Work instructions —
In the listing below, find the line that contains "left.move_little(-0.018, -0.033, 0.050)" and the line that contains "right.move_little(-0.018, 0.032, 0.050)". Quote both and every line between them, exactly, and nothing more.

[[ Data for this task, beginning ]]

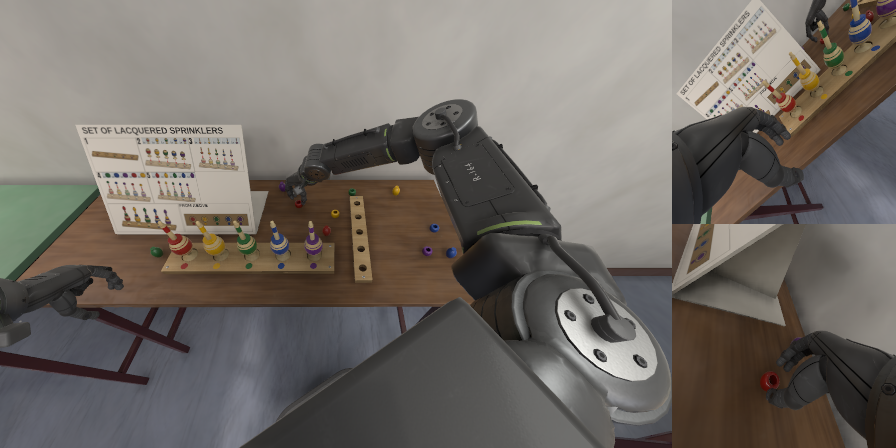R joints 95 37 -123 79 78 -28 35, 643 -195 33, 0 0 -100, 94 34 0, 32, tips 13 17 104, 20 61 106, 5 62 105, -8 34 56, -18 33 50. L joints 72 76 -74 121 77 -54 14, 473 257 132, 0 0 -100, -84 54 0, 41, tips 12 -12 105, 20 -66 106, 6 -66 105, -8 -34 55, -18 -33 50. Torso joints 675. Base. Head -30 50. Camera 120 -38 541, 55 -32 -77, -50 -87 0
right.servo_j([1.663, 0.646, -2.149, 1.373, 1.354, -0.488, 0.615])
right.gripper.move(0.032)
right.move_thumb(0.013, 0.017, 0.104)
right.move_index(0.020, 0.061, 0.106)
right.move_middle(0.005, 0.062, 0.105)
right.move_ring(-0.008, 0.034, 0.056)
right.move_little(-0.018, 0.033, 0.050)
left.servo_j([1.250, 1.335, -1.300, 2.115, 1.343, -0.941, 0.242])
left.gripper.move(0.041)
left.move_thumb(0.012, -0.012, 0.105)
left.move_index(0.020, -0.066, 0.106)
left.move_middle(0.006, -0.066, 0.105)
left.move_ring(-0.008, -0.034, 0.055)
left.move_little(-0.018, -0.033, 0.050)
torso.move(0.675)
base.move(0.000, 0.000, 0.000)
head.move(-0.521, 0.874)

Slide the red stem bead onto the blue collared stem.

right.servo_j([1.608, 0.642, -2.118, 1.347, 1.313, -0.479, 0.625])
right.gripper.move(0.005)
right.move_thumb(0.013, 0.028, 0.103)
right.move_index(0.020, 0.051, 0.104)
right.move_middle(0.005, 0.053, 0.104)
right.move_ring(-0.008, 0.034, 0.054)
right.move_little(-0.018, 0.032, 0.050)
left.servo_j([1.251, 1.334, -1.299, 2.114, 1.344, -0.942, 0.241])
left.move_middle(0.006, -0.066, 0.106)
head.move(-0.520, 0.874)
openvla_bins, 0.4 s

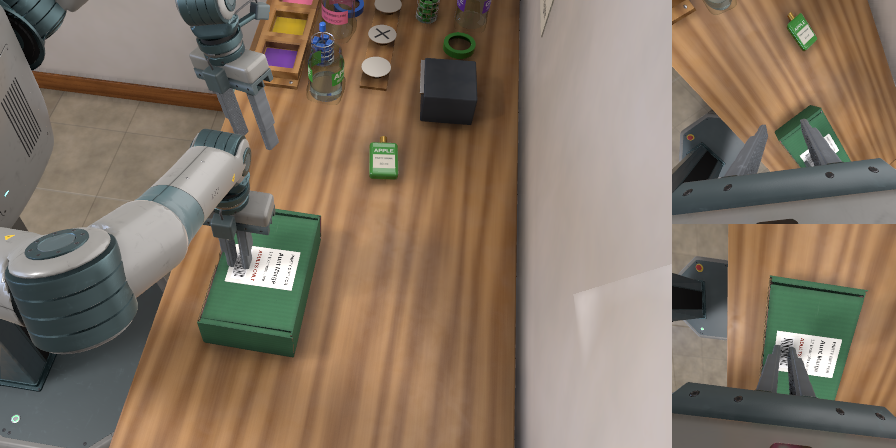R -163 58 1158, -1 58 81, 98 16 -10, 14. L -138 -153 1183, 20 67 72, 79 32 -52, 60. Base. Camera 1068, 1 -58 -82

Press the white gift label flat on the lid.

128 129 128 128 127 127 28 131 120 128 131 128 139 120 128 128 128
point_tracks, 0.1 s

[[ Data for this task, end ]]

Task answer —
left.move_little(-0.018, -0.033, 0.050)
torso.move(0.675)
base.move(0.000, 0.000, 0.000)
head.move(-0.521, 0.874)

Slide the red stem bead onto the blue collared stem.

right.servo_j([1.608, 0.642, -2.118, 1.347, 1.313, -0.479, 0.625])
right.gripper.move(0.005)
right.move_thumb(0.013, 0.028, 0.103)
right.move_index(0.020, 0.051, 0.104)
right.move_middle(0.005, 0.053, 0.104)
right.move_ring(-0.008, 0.034, 0.054)
right.move_little(-0.018, 0.032, 0.050)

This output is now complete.